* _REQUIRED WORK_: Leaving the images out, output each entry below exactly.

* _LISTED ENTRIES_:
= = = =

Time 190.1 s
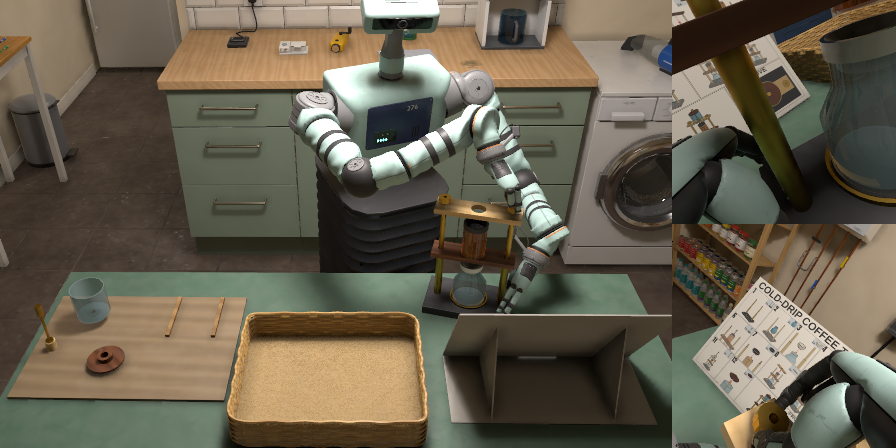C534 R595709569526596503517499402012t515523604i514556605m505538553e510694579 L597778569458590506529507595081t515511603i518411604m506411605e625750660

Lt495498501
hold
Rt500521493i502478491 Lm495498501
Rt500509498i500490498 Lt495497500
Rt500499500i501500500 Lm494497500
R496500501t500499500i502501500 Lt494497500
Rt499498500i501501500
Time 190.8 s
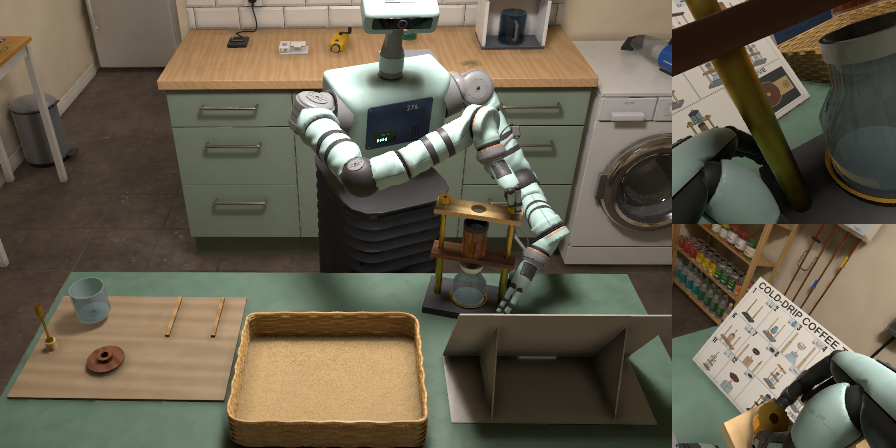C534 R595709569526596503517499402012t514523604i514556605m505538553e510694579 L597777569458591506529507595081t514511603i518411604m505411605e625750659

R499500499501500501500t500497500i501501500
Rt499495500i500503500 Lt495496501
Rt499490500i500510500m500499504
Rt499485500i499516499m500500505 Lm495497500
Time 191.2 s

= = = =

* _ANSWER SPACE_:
Time 190.1 s
C534 R595709569526596503517499402012t515523604i514556605m505538553e510694579 L597778569458590506529507595081t515511603i518411604m506411605e625750660

Lt495498501
hold
Rt500521493i502478491 Lm495498501
Rt500509498i500490498 Lt495497500
Rt500499500i501500500 Lm494497500
R496500501t500499500i502501500 Lt494497500
Rt499498500i501501500
Time 190.8 s
C534 R595709569526596503517499402012t514523604i514556605m505538553e510694579 L597777569458591506529507595081t514511603i518411604m505411605e625750659

R499500499501500501500t500497500i501501500
Rt499495500i500503500 Lt495496501
Rt499490500i500510500m500499504
Rt499485500i499516499m500500505 Lm495497500
Time 191.2 s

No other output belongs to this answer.